I have found that if you run a levain very wet (250% hydration - i.e., all of the water in the formula) and use water that has been used to soak wheat bran (hot soak 2 hrs but filter the bran out and cool it before you use the liquid), you get a lot more acidic (TTA) bread.  I judge it to be about the same as using whole grain flour for the levain but without the bran.  So you can make what appears to be a white loaf that is about as sour as a loaf made with whole grain. The extra water seems to dilute the TTA in the levain and further acts to hold the pH up longer.  If you can get one more doubling of LAB population before it stops replicating you effectively double the rate of acid production after you mix the dough (or correspondingly - if you stop the LAB replication early, you get less total acid).

And remember that you taste lactic acid as sour and you smell acetic acid as sour simply because of the difference in their molecular weights and thus their vapor pressures.  Thus it is counter-intuitive, but if you add a little vinegar to your levain, it drops the pH and slows down the LAB, and the acetic acid will mostly dissipate later in the process (during baking and after the bread comes out of the oven) so that while it may smell slightly sour, it won't taste as sour.  And while the yeast also suffers a little, the net effect works for you (and reducing the salt a little might be enough to make up for it).

arthurprs's picture
arthurprs

Today I had the full day at home and I tried using a more conventional inoculation ~15% (up from 4%) and the dough indeed came out less sour.

I could even have stooped the bulk fermentation earlier as it grew ~75%.

I'll experiment more next week.

xinting's picture
xinting

I would like to add my personal experience in controlling sourness:

When you feed your starter, try to control the amount of starter from previous feeding, so that you could reduce carryover of acid-generating bacteria. I usually just use 20% of flour weight.
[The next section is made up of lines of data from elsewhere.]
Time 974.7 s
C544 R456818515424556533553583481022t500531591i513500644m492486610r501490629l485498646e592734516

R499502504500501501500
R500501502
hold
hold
Use a younger starter, preferably before full rise. I found a lot of books say that 7-8 hours of feeding starter is too long. I usually start mixing 5 hours after the last starter feeding.

Control fermentation time to less than 5 hours, and fermentation temperature 21-24 Celsius. I found that temperature and fermentation time impacts greatly on the sourness of the bread.

 

Doc.Dough's picture
Doc.Dough

@xinting - on your first point, it is not the amount of LAB that you bring to the refresh cycle so much as the post-refresh pH.  If the post-refresh pH is below about 5.0, and the LAB stop replicating at a pH of 3.8, then over the full refresh cycle you don't grow back enough LAB to replace the population that was in your original culture.  Your 20% number is good, but not for the reason you state.  And if you use whole grain flour instead of white flour the post-refresh pH goes up even more and stays up longer which works to the benefit of those seeking sour.